C'est un mardi glacial de novembre 2018, et je me tiens au beau milieu d'une boutique pour bébés affreusement branchée de Portland, dans l'Oregon, portant un pantalon de yoga qui n'a pas vu de vrai studio de yoga depuis le mandat d'Obama. Je serre un latte au lait d'avoine tiède d'une main et je fixe un minuscule pantalon en toile marron. On dirait qu'il appartient à un bûcheron qui aurait été frappé par un rayon rétrécissant. Mon mari, Dave, vibre littéralement d'excitation à côté de moi. Il fait de grands gestes devant cette salopette miniature rigide comme du carton, en chuchotant à quel point Maya va avoir un look "mortel" avec ça.
Maya, pour situer le contexte, a neuf mois à ce moment-là. Elle est fondamentalement un petit sac de cinq kilos de douceur et de peau de bébé. Elle ne coupe pas de bois. Elle ne pose pas de briques. Mais nous, les parents de la génération Y, avons cette drôle d'obsession de vouloir habiller nos nourrissons comme s'ils travaillaient sur une plateforme pétrolière, alors Dave insiste sur le fait qu'acheter des vêtements Carhartt pour bébé est un investissement pour sa garde-robe.
Je tapote le tissu. La salopette est tellement raide qu'elle peut littéralement tenir debout toute seule sur la table de présentation. Je suis terrifiée à l'idée qu'elle érafle la première couche de peau de ses petites cuisses potelées, mais Dave est déjà en train de sortir sa carte de crédit. Les hommes et leurs minuscules vêtements de travail, je vous jure.
Bref, tout ça pour dire que j'ai passé ces dernières années à naviguer dans le monde étrange de l'habillement de mes deux enfants — Maya, qui a maintenant 7 ans, et Leo, 4 ans — avec des vêtements d'extérieur ultra-résistants. Et il y a beaucoup de choses qu'on ne vous dit pas sur la réalité d'habiller un bébé avec un équipement conçu littéralement pour des ouvriers du bâtiment adultes.
La grande expérience d'adoucissement de la toile
Alors on ramène cette salopette à la maison, n'est-ce pas ? Et je refuse de la mettre sur les jambes nues de Maya parce que la peau d'un nouveau-né, c'est du papier de soie. La toile est incroyablement dure. J'imagine que c'est tout l'attrait de la marque — elle survit à la boue, aux frottements et au ramper sur le béton — mais en sortant du sac, on dirait du papier de verre à grain moyen.
Je me plonge dans des recherches interminables un mardi soir à 2 heures du matin pour essayer de trouver un moyen de la rendre mettable. Je verse du vinaigre blanc dans ma machine à laver. Je lance des cycles à l'eau très chaude. Je la bats presque contre des rochers dans le jardin comme une femme de pionnier. Lavage après lavage, elle se moque de moi et reste totalement indestructible. C'est à devenir folle.
Ce qui m'amène à la nécessité absolue de superposer les couches. Vous ne pouvez, en aucun cas, jeter un bébé dans de la toile brute. Il va vous détester, hurler, et attraper de terribles plaques rouges de frottement derrière les genoux.

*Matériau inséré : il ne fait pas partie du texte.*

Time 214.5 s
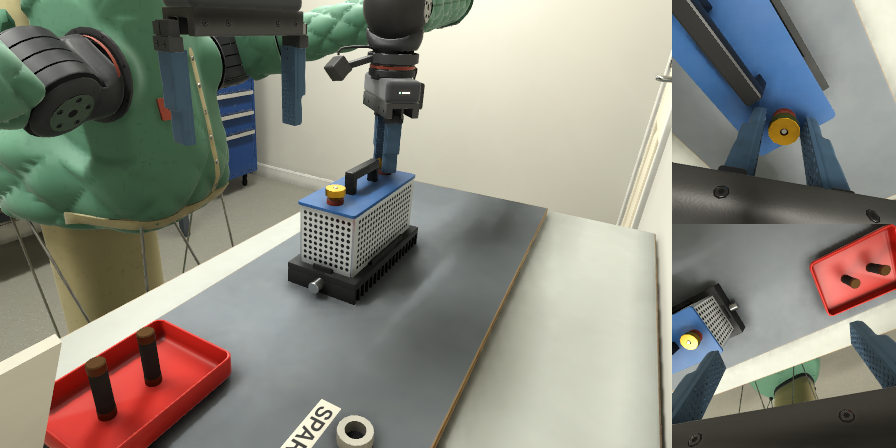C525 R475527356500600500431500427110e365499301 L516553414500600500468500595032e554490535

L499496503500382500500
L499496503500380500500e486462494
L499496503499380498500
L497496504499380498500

J'ai acheté dans la panique le Body bébé manches longues en coton bio de chez Kianao juste pour avoir quelque chose, n'importe quoi, qui fasse barrière entre Maya et la salopette. Et mon dieu, ça a sauvé ma santé mentale. Il est fait d'un coton à 95 % bio si doux et soyeux que j'ai carrément envoyé un e-mail à la marque pour demander s'ils le faisaient en taille adulte. Non. Tragique. Mais pour un bébé, c'est parfait parce que les manches longues protègent ses bras des bretelles rigides, et les fibres naturelles laissent vraiment sa peau respirer sous tout cet équipement lourd. Le tissu est juste assez extensible pour ne pas faire de plis gênants sous la toile rigide. Si vous comptez mettre des vêtements de chantier à votre enfant, il vous faut absolument ce body en dessous. Point final.
Le Dr Miller et le terrifiant discours sur le siège auto
Bon, avançons un peu jusqu'à l'hiver. Il neige, je suis épuisée, et j'essaie d'enfoncer Maya dans son siège auto alors qu'elle porte une grosse veste Carhartt pour bébé doublée de sherpa. Elle ressemble à un saucisson. Je tire sur les sangles du harnais aussi fort que possible, je transpire à grosses gouttes dans mon pull, en pensant que je fais un super boulot pour la garder bien au chaud et en sécurité.

Une semaine plus tard, nous sommes chez le pédiatre pour une visite de contrôle. Le Dr Miller, qui me regarde toujours avec ce mélange de grande pitié et de légère inquiétude, m'observe détacher Maya de la coque bébé dans son énorme manteau. Elle soupire. C'est le soupir d'une femme qui a fait ce discours mille fois.
Elle me dit qu'en gros, j'attache mon enfant dans un piège mortel. Apparemment, l'Académie américaine de pédiatrie lance plein d'avertissements sur les vêtements d'hiver volumineux dans les sièges auto. Le Dr Miller m'explique la physique du truc, et comme je manque de sommeil je n'en capte que la moitié, mais c'est une histoire de compression. En gros, la doublure moelleuse en sherpa et la toile épaisse et lourde semblent hyper denses, donc on pense que le harnais est serré. Mais en cas d'accident, la force aplatit instantanément tout ce volume. Du coup, soudainement, les sangles sont incroyablement lâches, et votre enfant peut tout simplement être éjecté du siège.
J'en ai eu la nausée. J'ai littéralement pleuré sur le parking. On dépense tout cet argent dans des vêtements robustes pour bébés pour essayer de les garder au chaud, et il s'avère qu'on les met en danger. Après ça, j'ai complètement arrêté de lui mettre ces vestes en voiture. Je l'habillais avec son doux body bio, je l'attachais solidement dans le harnais bien serré contre son torse, et ensuite je posais simplement la grosse veste à l'envers sur ses bras comme une couverture. C'est galère, oui, mais au moins je ne faisais pas une crise de panique à chaque coup de frein.
Si vous cherchez des couches de base plus douces pour que votre propre petit bûcheron les porte en voiture, vous pouvez découvrir la collection de vêtements bio pour bébé Kianao ici.
L'incident de l'explosion de couche à la brasserie
Parlons des boutons-pression. Parce que personne ne parle des boutons-pression.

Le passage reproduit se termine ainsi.